In an earlier article I briefly described how data mining can help marketers be more efficient (read… increased marketing ROI!). These marketing analytics tools can significantly help with all direct marketing efforts (multichannel campaign management efforts using direct mail, email and call center) and some interactive marketing efforts as well. So, why aren’t all companies using it today? Well, typically it comes down to a lack of data and/or statistical expertise. Even if you don’t have data mining expertise, YOU can benefit from data mining by using a consultant. With that in mind, let’s tackle the first problem — collecting and developing the data that is useful for data mining.
The most important data to collect for data mining include:
Transaction data – For every sale, you at least need to know the product and the amount and date of the purchase.
Past campaign response data – For every campaign you’ve run, you need to identify who responded and who didn’t. You may need to use direct and indirect response attribution.
Geo-demographic data – This is optional, but you may want to append your customer file/database with consumer overlay data from companies like Acxiom.
Lifestyle data – This is also an optional append of indicators of socio-economic lifestyle that are developed by companies like Claritas. All of the above data may or may not exist in the same data source. Some companies have a single holistic view of the customer in a database and some don’t. If you don’t, you’ll have to make sure all data sources that contain customer data have the same customer ID/key. That way, all of the needed data can be brought together for data mining.
How much data do you need for data mining? You’ll hear many different answers, but I like to have at least 15,000 customer records to have confidence in my results.

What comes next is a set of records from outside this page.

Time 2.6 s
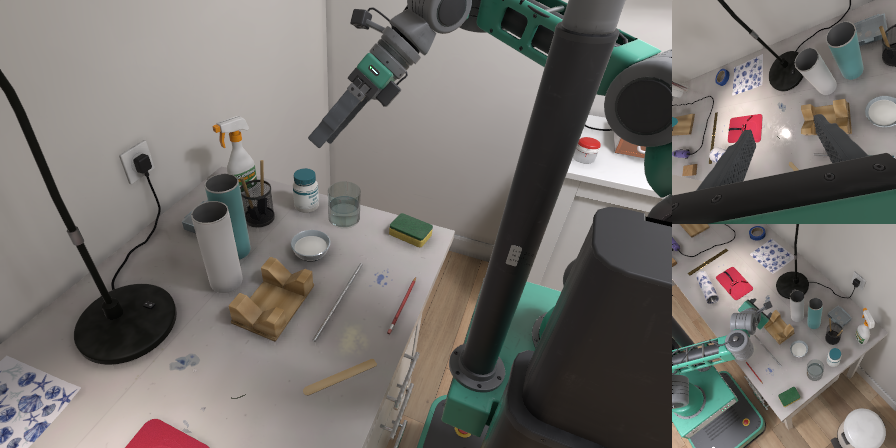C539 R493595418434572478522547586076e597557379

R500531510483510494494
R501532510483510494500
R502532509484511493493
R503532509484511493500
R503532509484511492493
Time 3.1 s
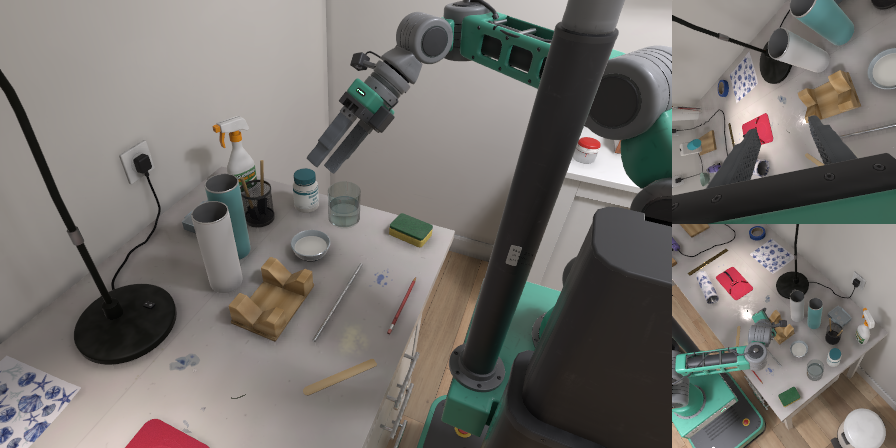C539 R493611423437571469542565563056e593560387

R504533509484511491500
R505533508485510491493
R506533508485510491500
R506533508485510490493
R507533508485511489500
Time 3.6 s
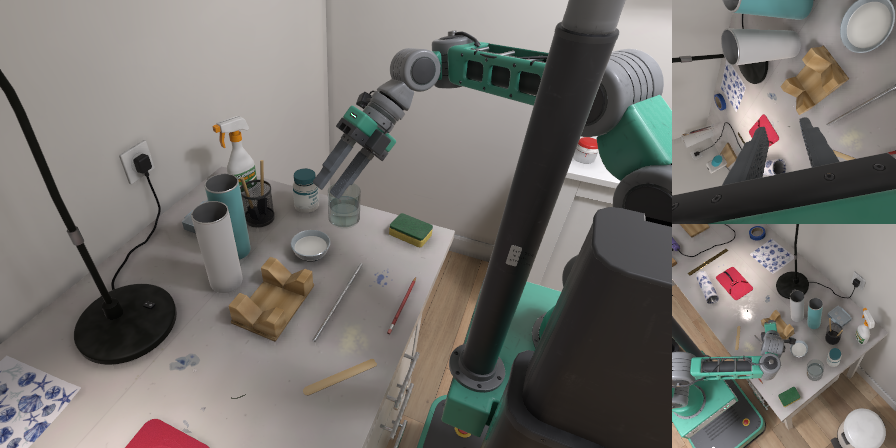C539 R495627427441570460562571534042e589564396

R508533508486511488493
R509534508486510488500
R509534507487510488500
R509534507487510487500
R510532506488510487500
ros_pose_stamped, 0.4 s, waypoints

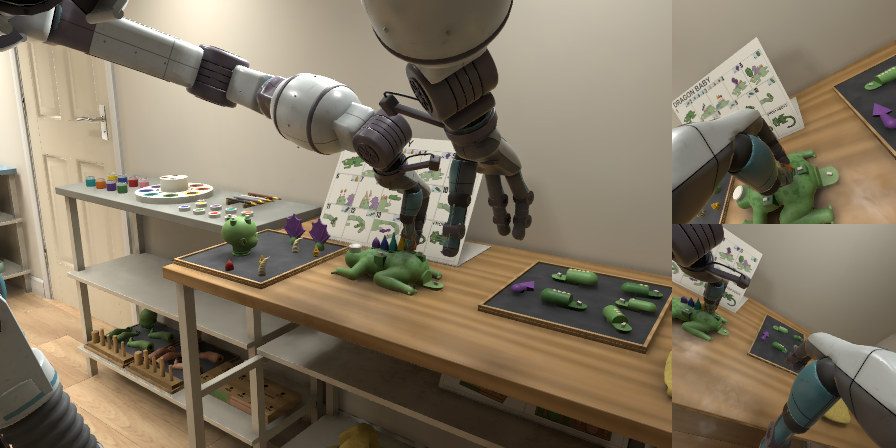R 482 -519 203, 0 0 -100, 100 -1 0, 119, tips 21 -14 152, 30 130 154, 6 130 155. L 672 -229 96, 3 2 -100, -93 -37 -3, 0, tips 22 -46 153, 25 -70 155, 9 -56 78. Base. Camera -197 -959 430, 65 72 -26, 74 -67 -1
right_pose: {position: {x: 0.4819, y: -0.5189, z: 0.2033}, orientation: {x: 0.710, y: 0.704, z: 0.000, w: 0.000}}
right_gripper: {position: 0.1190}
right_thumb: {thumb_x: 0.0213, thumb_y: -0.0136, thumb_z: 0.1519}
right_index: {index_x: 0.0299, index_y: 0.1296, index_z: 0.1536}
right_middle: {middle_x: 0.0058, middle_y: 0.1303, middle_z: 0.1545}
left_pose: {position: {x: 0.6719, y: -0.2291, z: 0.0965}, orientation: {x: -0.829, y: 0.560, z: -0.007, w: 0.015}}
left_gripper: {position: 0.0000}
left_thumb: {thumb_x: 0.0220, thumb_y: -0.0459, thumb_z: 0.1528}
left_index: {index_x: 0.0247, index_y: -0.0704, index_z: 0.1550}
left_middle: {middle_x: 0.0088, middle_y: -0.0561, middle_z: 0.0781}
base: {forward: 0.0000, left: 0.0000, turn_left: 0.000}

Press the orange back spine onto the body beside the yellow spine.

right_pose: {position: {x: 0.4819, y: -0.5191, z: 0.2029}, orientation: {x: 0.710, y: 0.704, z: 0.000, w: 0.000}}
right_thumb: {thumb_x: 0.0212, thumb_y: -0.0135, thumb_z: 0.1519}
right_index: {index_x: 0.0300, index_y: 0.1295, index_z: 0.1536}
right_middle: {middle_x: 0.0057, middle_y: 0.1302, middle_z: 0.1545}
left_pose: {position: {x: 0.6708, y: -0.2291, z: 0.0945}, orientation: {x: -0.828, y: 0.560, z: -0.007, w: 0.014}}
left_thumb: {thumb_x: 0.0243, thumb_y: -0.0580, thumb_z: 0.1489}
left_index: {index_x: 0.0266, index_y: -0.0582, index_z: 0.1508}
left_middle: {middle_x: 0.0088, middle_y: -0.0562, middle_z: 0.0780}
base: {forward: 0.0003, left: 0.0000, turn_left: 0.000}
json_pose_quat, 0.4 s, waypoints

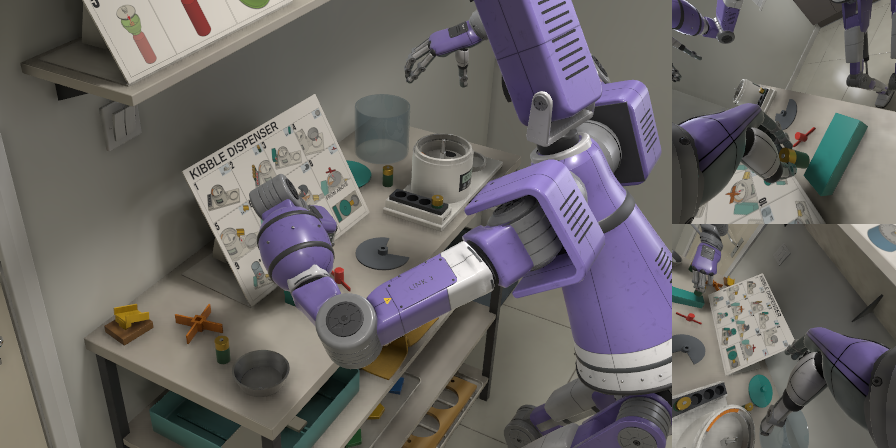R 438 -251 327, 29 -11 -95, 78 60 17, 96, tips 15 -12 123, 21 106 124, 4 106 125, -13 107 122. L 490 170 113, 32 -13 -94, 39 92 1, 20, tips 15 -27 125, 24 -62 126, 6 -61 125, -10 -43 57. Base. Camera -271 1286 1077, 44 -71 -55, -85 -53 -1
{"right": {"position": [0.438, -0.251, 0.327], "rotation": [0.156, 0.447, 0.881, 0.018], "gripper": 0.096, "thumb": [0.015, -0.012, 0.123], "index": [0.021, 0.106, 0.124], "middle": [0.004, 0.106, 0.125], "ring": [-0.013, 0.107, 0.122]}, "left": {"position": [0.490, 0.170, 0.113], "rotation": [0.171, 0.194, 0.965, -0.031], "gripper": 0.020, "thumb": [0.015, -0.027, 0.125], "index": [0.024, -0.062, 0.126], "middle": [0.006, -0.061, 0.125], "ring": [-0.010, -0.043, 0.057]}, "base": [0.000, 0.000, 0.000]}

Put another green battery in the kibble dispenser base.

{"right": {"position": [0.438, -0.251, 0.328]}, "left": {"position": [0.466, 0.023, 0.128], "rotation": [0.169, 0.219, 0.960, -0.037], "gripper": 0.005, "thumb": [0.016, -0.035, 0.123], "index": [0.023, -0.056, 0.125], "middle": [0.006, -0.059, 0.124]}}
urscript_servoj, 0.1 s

Once you have the data, you need to massage it to get it ready to be “baked” by your data mining application. Some data mining applications will automatically do this for you. It’s like a bread machine where you put in all the ingredients — they automatically get mixed, the bread rises, bakes, and is ready for consumption! Some notable companies that do this include KXEN, SAS, and SPSS. Even if you take the automated approach, it’s helpful to understand what kinds of things are done to the data prior to model building.
Missing data analysis. What fields have missing values? Should you fill in the missing values? If so, what values do you use? Should the field be used at all?

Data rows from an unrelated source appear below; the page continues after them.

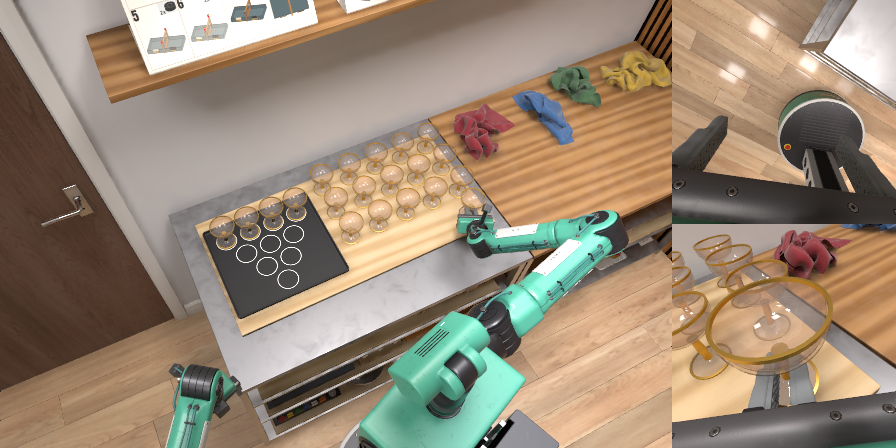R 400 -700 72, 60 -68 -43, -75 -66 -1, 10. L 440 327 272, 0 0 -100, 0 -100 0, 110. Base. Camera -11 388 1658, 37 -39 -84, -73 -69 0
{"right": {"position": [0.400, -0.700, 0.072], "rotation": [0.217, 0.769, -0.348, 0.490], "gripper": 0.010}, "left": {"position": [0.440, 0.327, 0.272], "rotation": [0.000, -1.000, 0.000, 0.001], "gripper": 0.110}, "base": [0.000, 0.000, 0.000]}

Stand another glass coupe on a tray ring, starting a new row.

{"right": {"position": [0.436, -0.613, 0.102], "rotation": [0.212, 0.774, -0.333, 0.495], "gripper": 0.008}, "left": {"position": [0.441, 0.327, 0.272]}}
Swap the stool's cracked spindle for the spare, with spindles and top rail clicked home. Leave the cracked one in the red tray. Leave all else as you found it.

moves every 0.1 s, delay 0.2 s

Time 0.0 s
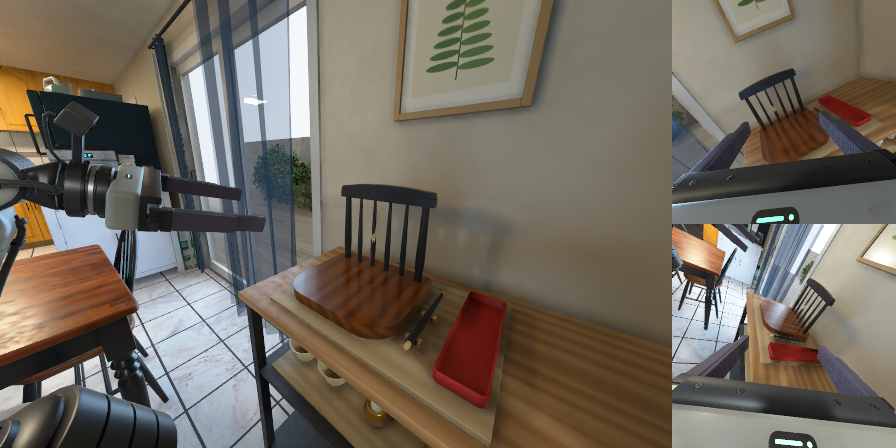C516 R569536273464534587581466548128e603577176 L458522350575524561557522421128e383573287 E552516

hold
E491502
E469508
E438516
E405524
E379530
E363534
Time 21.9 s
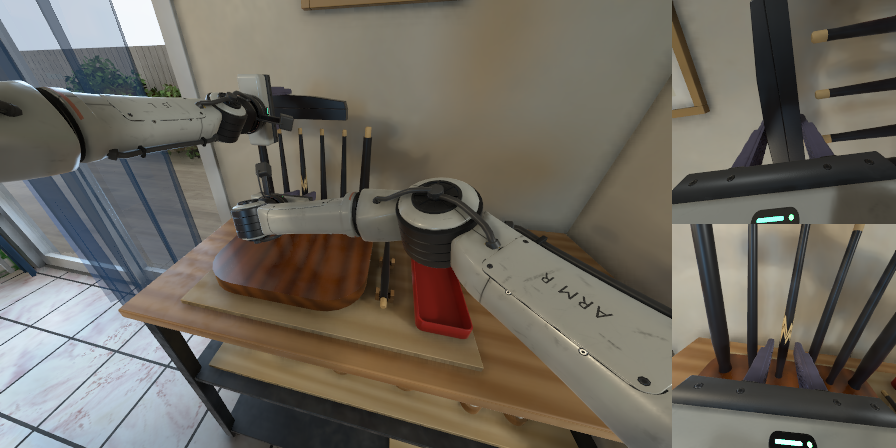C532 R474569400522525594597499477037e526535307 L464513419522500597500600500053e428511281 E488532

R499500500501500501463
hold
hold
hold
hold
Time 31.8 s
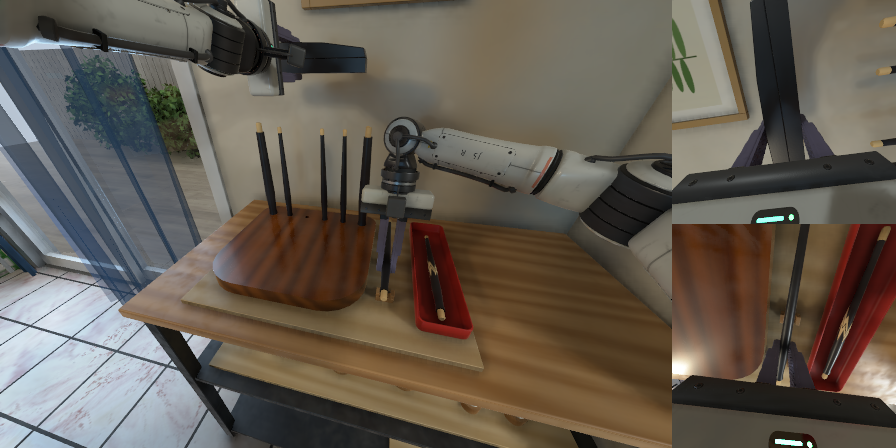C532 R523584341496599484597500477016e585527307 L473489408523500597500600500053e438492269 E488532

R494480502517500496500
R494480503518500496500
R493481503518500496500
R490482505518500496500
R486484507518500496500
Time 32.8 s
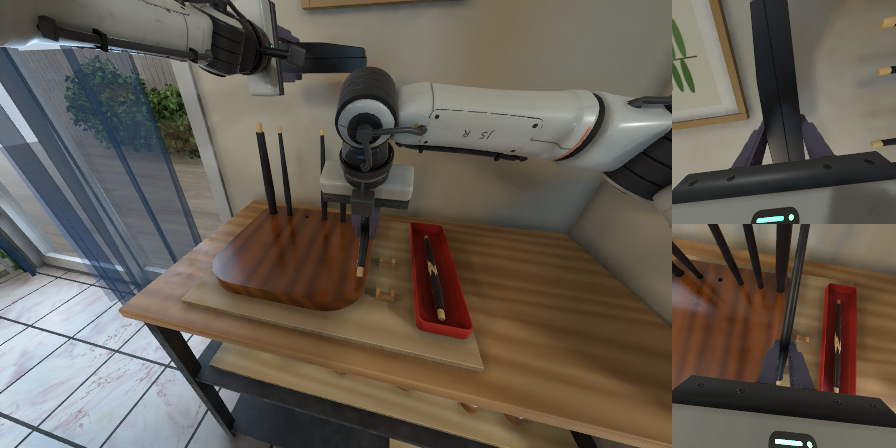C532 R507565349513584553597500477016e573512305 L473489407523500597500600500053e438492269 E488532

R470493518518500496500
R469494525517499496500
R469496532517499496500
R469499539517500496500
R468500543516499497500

Outlier detection. Is “33 children in a household” extreme? Probably – and consequently this value should be adjusted to perhaps the average or maximum number of children in your customer’s households.
Transformations and standardizations. When various fields have vastly different ranges (e.g., number of children per household and income), it’s often helpful to standardize or normalize your data to get better results. It’s also useful to transform data to get better predictive relationships. For instance, it’s common to transform monetary variables by using their natural logs.
Binning Data. Binning continuous variables is an approach that can help with noisy data. It is also required by some data mining algorithms.